[FLINK-34071][Connectors/Kinesis] Decouple NettyEventLoop thread's onNext() by handing over blocking queue put to a separate executor. Using a shared executor across shards to execute processing of event received by NettyEventLoop. #208

aws-nageshvh · 2025-05-16T01:29:43Z

Purpose of the change

This PR decouples the NettyEventLoop thread from the blockingQueue.put operation in the Kinesis Enhanced Fan-Out (EFO) connector. Previously, the critical path operations (queue.put, startingPosition recording, and requestRecords) were executed directly in the NettyEventLoop thread, which could lead to blocking and potential performance issues.

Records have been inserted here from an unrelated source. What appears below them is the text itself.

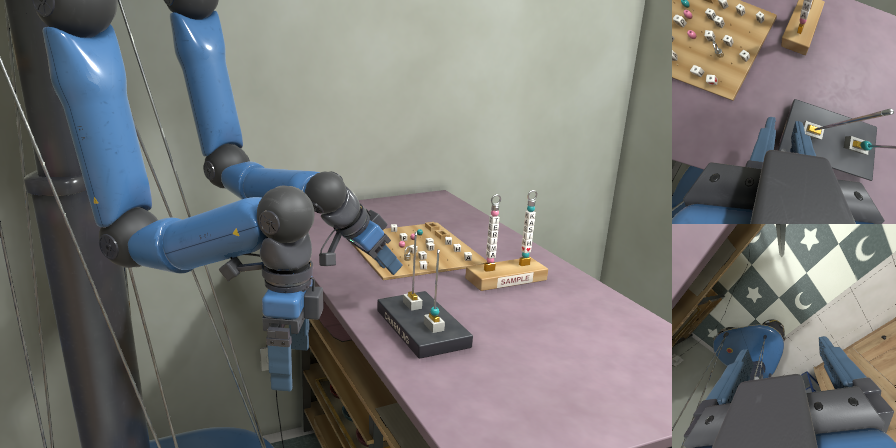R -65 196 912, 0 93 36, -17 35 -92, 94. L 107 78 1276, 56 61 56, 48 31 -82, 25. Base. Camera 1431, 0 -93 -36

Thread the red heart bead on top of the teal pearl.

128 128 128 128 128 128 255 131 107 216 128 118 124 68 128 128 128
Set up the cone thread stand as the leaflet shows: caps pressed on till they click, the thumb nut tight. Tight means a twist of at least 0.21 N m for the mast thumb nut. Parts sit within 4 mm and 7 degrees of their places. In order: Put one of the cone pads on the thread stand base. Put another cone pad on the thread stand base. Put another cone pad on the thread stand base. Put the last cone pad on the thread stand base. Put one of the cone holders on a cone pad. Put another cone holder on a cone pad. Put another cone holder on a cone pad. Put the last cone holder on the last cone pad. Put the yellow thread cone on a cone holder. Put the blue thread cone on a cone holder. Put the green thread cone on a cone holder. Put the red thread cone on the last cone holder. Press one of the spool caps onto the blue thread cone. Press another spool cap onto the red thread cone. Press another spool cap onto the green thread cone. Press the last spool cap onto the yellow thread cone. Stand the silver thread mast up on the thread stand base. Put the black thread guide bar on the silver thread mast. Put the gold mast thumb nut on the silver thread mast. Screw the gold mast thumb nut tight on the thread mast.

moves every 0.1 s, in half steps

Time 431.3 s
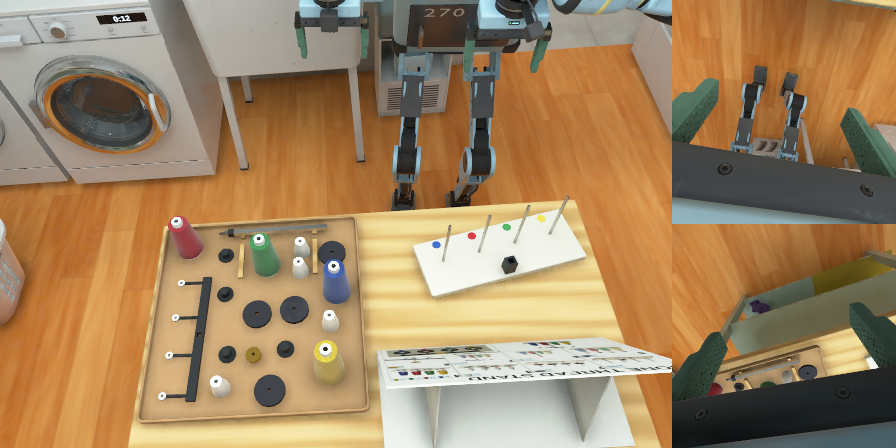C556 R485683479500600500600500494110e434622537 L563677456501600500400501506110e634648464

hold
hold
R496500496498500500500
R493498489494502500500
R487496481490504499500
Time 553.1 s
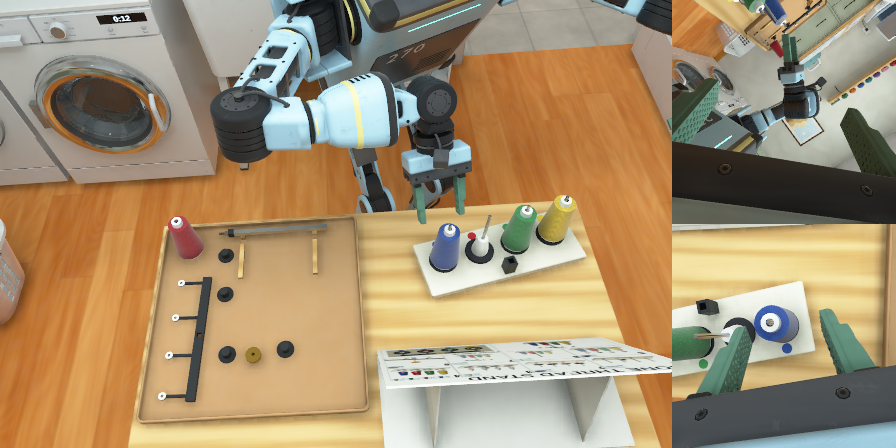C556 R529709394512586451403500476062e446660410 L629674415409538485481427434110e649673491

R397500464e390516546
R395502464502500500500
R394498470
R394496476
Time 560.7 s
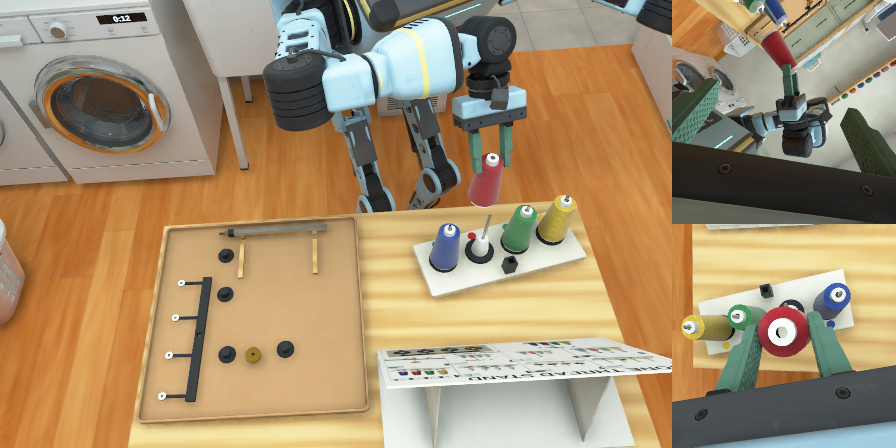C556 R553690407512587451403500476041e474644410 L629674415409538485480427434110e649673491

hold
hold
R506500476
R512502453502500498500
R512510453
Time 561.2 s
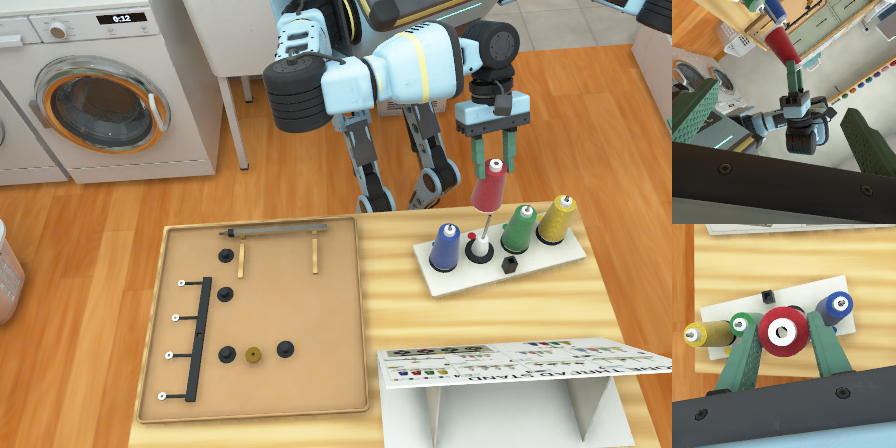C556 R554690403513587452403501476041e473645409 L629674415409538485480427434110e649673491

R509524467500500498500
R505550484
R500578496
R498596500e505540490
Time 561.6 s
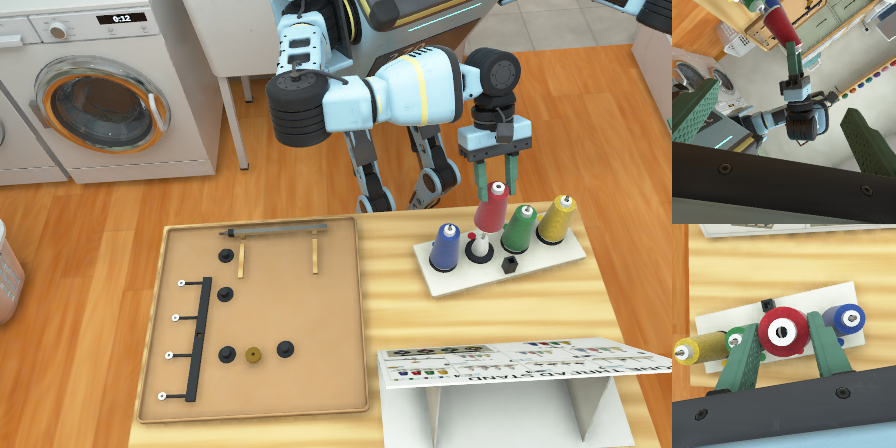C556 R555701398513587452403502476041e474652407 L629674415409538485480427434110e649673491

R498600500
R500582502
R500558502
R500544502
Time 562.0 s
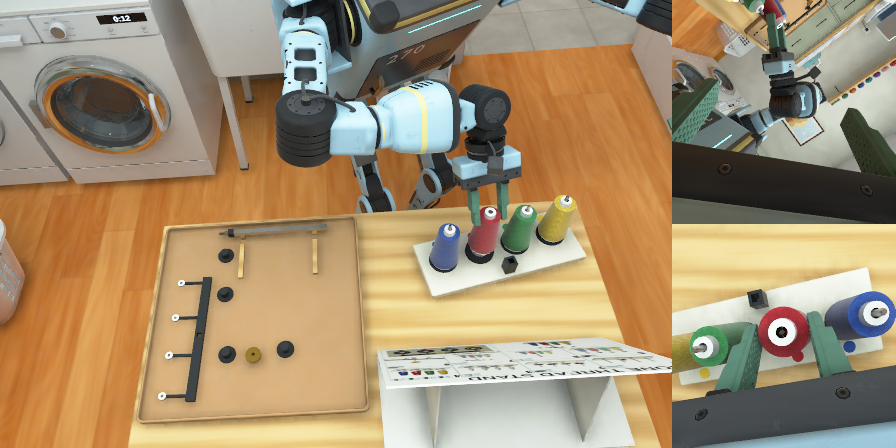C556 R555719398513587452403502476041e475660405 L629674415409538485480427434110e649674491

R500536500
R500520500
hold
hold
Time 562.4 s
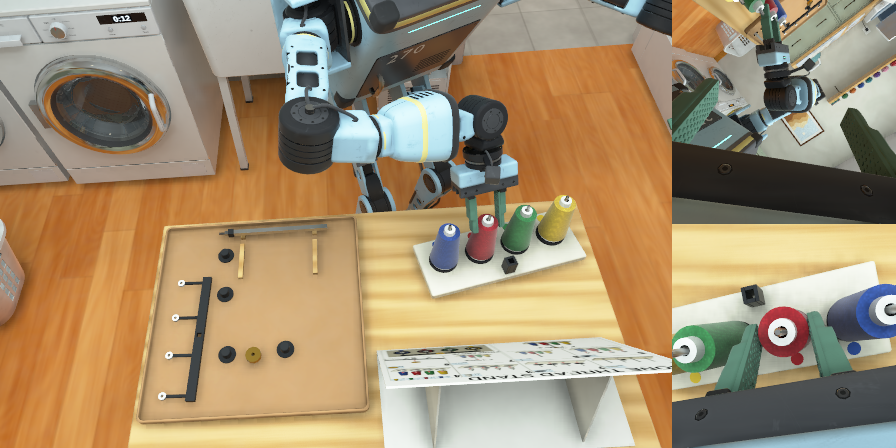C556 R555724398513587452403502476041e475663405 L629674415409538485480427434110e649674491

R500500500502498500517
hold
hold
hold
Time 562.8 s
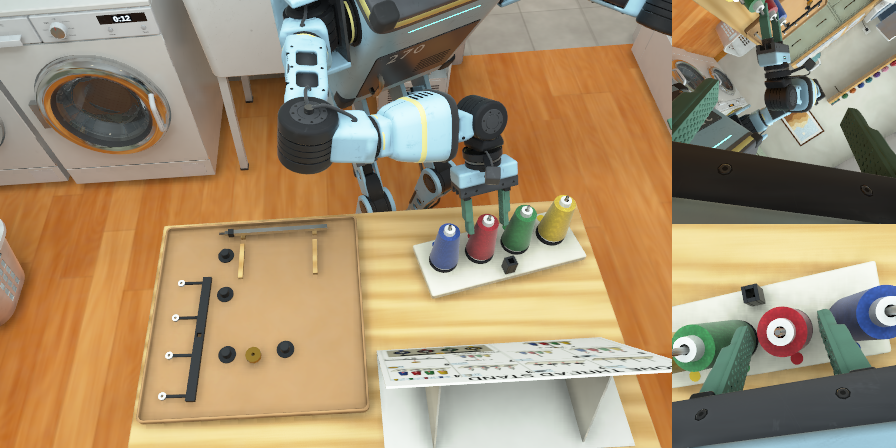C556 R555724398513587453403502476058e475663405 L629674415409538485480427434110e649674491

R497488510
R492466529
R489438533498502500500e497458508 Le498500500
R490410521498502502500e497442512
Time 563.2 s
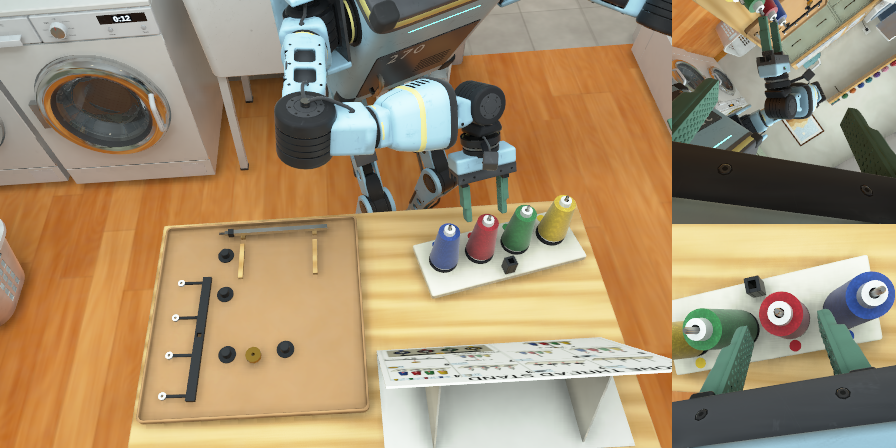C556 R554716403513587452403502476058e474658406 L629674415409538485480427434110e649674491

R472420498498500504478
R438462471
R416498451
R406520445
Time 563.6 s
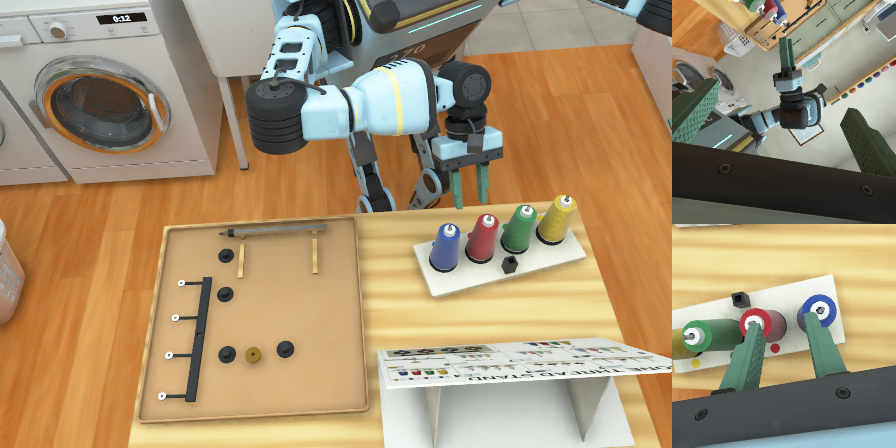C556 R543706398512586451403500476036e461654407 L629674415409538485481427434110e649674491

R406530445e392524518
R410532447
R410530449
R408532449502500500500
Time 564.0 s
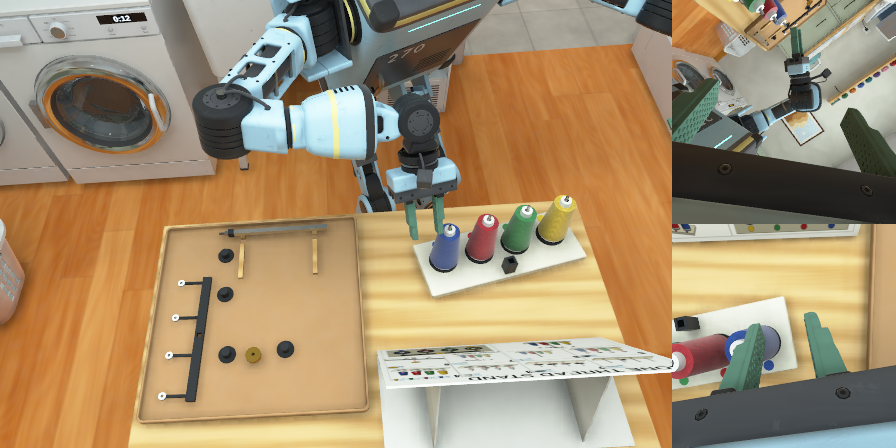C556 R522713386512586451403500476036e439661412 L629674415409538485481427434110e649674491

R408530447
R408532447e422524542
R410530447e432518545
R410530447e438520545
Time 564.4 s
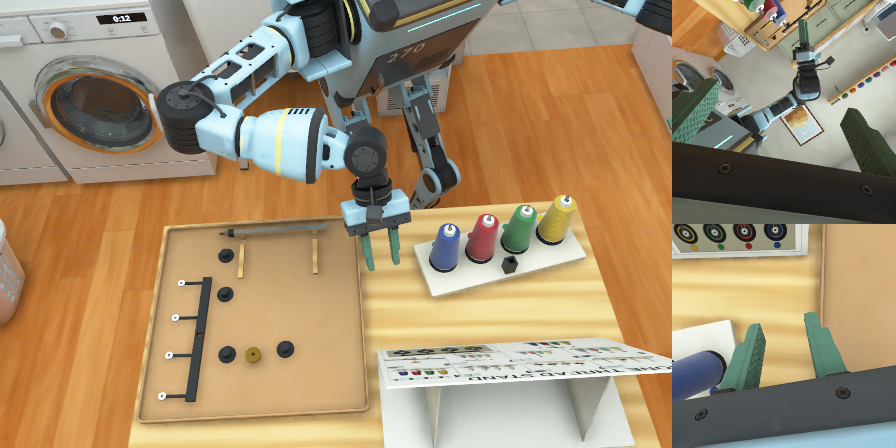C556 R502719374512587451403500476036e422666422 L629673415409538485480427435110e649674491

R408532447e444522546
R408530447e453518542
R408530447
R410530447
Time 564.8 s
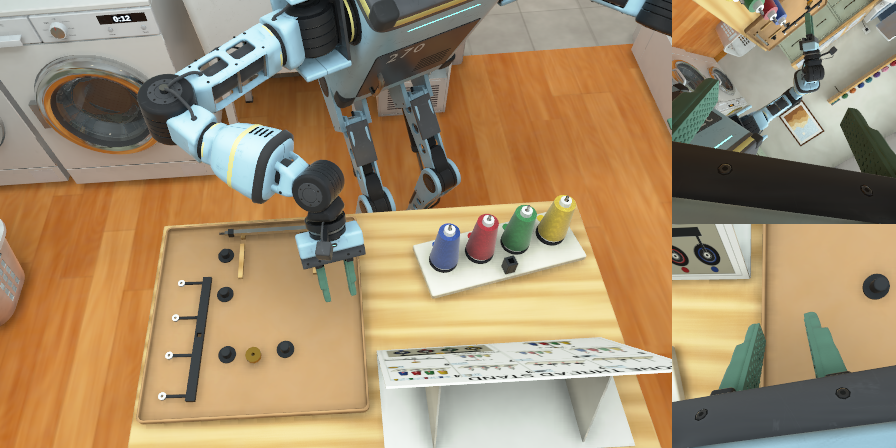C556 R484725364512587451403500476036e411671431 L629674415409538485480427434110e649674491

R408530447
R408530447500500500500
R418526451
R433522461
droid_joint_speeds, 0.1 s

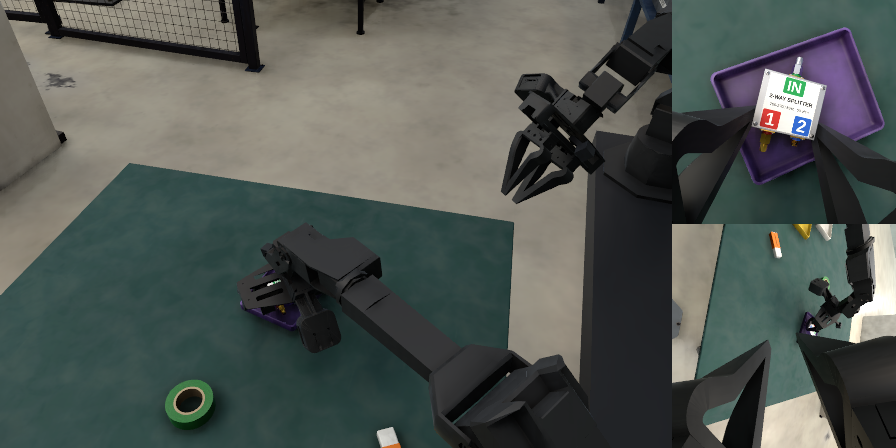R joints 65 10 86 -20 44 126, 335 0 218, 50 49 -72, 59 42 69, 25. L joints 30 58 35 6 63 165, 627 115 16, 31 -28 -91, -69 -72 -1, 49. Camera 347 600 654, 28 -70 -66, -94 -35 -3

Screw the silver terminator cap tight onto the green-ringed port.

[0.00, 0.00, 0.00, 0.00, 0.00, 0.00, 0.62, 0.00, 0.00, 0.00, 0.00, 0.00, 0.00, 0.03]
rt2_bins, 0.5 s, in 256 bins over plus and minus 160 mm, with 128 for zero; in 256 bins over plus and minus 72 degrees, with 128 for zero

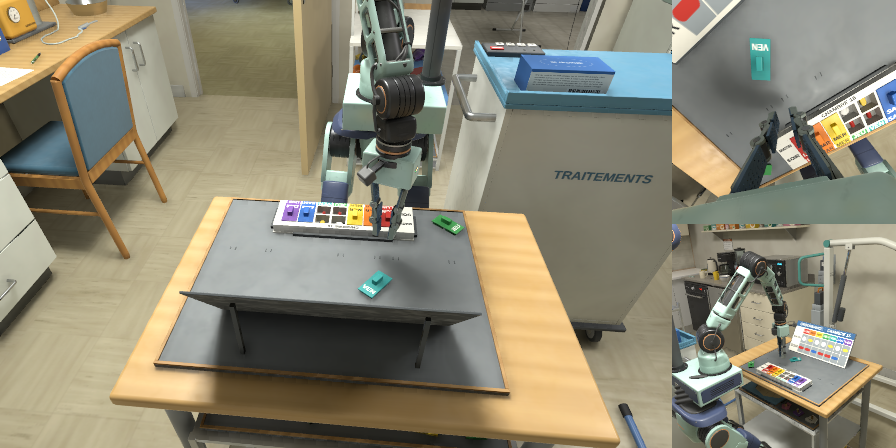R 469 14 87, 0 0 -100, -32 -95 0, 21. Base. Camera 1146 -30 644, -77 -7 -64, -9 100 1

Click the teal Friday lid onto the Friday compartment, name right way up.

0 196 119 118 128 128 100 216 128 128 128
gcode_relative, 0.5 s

In this implementation, we extract the blocking operations into a separate method that is executed by a shared executor service, allowing the NettyEventLoop thread to return quickly while the potentially blocking operations are handled asynchronously. This improves the overall performance and stability of the Kinesis EFO connector, especially under high load conditions. This pattern is also in accordance with the reactive streams spec for implementing onNext() as provided here - https://github.com/reactive-streams/reactive-streams-jvm/blob/master/README.md#2-subscriber-code

It also solves the deadlock issue reported in FLINK-34071 which was happening because the NettyEventLoop thread on sink was blocked by NettyEventLoop thread on source. However, the NettyEventLoop on source isn't released because it's depending on sink to relieve the backpressure.

Verifying this change

This change added unit tests and can be verified as follows:

Added and improved unit tests that cover various failure scenarios
Manually verified by running the Kinesis connector on a production Flink cluster with a deterministic reproducible deadlock scenario under backpressure

Significant changes

This change is an internal implementation improvement that doesn't affect the public API or serialization. It enhances the performance and stability of the existing Kinesis EFO connector by optimizing how the NettyEventLoop thread interacts with the blocking queue operations.

…Next() by handing over blocking queue put to a separate executor. Using a shared executor across shards to execute processing of event received by NettyEventLoop. Unit tests for shard subscription thread safety, recording starting position correctly, restart processing, record ordering and happy path.

leekeiabstraction · 2025-05-16T11:41:30Z

.../org/apache/flink/connector/kinesis/source/reader/fanout/FanOutKinesisShardSubscription.java

+                synchronized (subscriptionEventProcessingLock) {
+                    try {
+                        processSubscriptionEvent(event);
+                    } catch (Exception e) {


processSubscriptionEvent() can be long running here. Do we need to catch and handle InterruptedException?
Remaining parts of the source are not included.